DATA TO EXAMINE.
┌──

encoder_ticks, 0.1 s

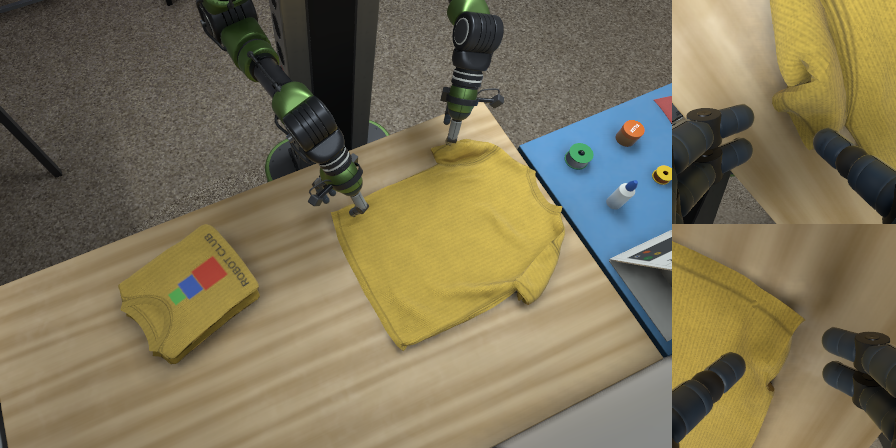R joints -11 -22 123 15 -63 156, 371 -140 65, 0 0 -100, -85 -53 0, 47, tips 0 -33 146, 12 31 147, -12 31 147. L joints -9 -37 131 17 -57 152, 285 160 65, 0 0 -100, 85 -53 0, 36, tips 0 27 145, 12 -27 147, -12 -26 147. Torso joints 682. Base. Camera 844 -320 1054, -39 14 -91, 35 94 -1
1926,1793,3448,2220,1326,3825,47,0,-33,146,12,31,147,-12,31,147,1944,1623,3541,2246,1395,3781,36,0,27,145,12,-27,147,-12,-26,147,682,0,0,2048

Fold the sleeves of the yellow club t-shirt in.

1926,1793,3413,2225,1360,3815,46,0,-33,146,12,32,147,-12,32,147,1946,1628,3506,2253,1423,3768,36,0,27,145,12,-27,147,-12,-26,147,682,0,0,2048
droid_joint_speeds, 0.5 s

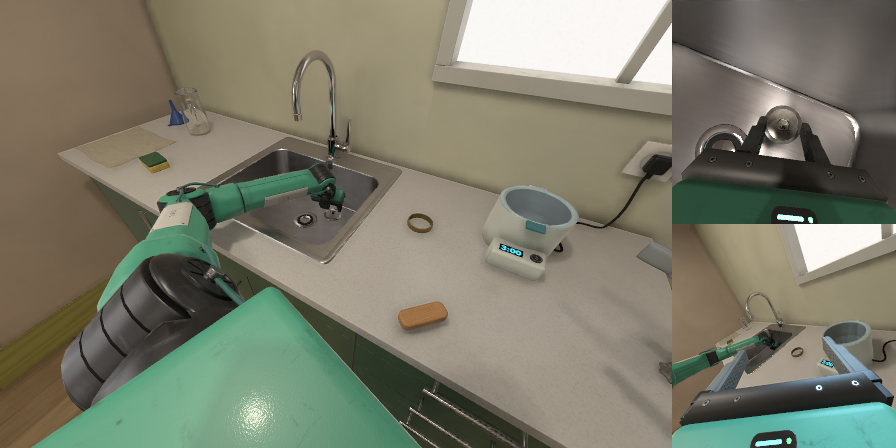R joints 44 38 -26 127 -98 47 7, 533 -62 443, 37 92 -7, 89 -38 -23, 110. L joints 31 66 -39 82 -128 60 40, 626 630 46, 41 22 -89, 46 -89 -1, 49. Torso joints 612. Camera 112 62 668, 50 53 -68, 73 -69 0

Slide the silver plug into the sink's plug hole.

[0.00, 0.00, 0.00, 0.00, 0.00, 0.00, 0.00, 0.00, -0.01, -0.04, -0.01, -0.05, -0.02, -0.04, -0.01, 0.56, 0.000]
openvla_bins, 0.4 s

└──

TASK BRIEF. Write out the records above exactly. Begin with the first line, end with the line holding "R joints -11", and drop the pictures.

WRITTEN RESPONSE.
encoder_ticks, 0.1 s

R joints -11 -22 123 15 -63 156, 371 -140 65, 0 0 -100, -85 -53 0, 47, tips 0 -33 146, 12 31 147, -12 31 147. L joints -9 -37 131 17 -57 152, 285 160 65, 0 0 -100, 85 -53 0, 36, tips 0 27 145, 12 -27 147, -12 -26 147. Torso joints 682. Base. Camera 844 -320 1054, -39 14 -91, 35 94 -1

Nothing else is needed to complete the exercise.